Eating healthy food doesn’t mean giving up your favourite foods and switching to salads. In fact,healthy cooking is easy. In many cases, your favourite recipes can be modified so they offer a healthier alternative. You can use some basic cooking techniques to prepare food in healthy ways.

General suggestions on healthy cooking methods include: Steam, bake, grill, braise, boil or microwave your foods. Modify or eliminate recipes that include butter or require a deep fry or saute in animal fat. Avoid using oils and butter as lubricants – use non-stick cookware instead. Don’t add salt to food as it is cooking. Remove chicken skin, which is high in fat. Eat more fresh vegetables and legumes.Eat more fish, which is high in protein, low in fats and loaded with omega 3 fatty acids.

It is very important to keep fats to a minimum for a healthy cooking. Low fat cooking begins when you are shopping. you can minimise those hidden fats by choosing lean meats and reduced fat dairy products. Avoid eating processed foods which can also have lots of hidden fats. Choose the low fat version of a food if it exists, for example milk, cheese, yoghurt, salad dressings and gravies.
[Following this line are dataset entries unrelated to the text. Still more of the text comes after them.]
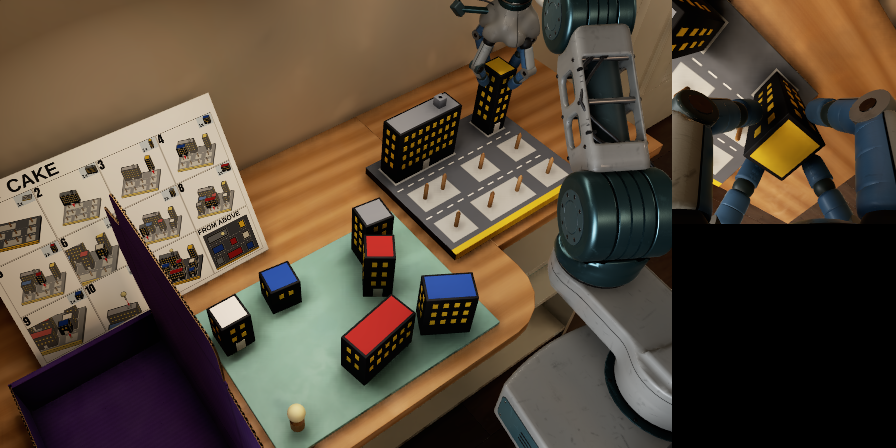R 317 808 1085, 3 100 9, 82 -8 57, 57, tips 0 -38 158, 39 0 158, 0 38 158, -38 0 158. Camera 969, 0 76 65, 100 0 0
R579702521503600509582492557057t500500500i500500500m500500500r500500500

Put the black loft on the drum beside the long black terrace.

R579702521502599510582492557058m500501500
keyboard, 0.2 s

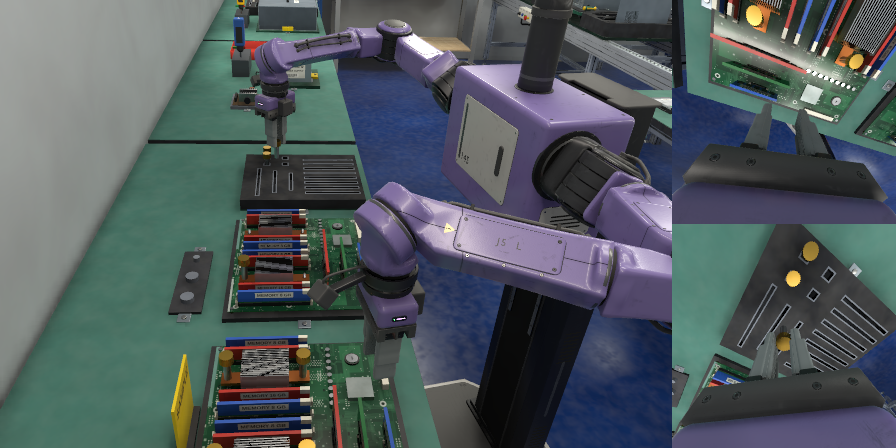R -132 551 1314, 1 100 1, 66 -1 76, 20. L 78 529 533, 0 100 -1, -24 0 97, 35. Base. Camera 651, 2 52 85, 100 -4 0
Dietary fats are best when they come from the unrefined natural fats found in nuts, seeds, fish, soy, olives and avocado because fat from these foods includes the essential long-chain fatty acids and this fat is accompanied by other good nutrients. If you add fats when cooking, keep them to a minimum and use monounsaturated oils such as olive and canola oil.
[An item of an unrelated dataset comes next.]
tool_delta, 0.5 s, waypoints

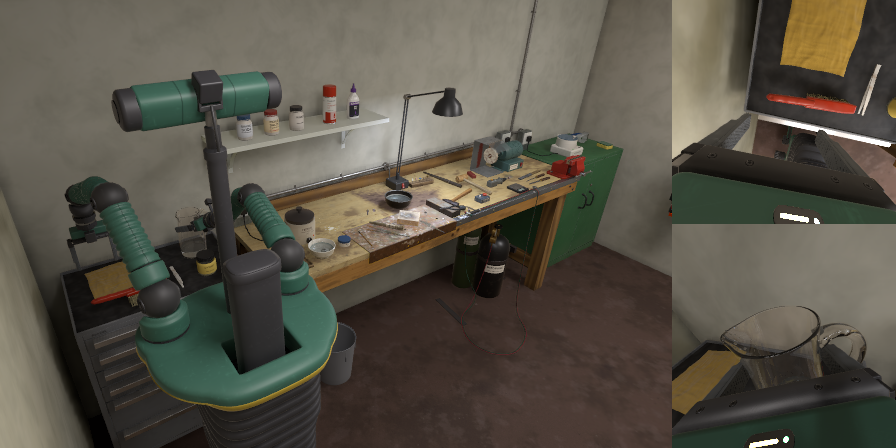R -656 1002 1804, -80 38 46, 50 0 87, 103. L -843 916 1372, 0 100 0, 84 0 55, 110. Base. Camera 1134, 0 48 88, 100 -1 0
It is a standard to keep vitamins people need for a healthy cooking. Water soluble vitamins are delicate and easily destroyed during preparation and cooking. Suggestions for retaining vitamins include: scrub vegetables rather than peel them, as many nutrients are found close to the skin. Microwave or steam vegetables instead of boiling them. If you like to boil vegetables, use a small amount of water and do not overboil them. Stir-fried vegetables are cooked quickly to retain their associated nutrients.

If you want to achieve a healthy cooking, be sure to cut out salt.Salt is a traditional flavour enhancer, but research suggests that a high salt diet could contribute to a range of disorders of body system. Don’t automatically salt your food, you can taste it first. Add a splash of olive oil or lemon juice close to the end of cooking time or to cooked vegetables, which can enhance flavours in the same way as salt. Limit your consumption of salty processed meats, such as ham, corned beef, smoked salmon, frankfurters and chicken loaf. If you eat fish regularly, the need for iodised salt is reduced. Avoid salt-laden processed foods, such as flavoured instant pasta, canned or dehydrated soup mixes, chips and salted nuts. Most cheeses are very high in salt so limit your intake or choose lower salt varieties.Reduce your use of soy sauce, tomato sauce and processed sauces because they contain high levels of salt.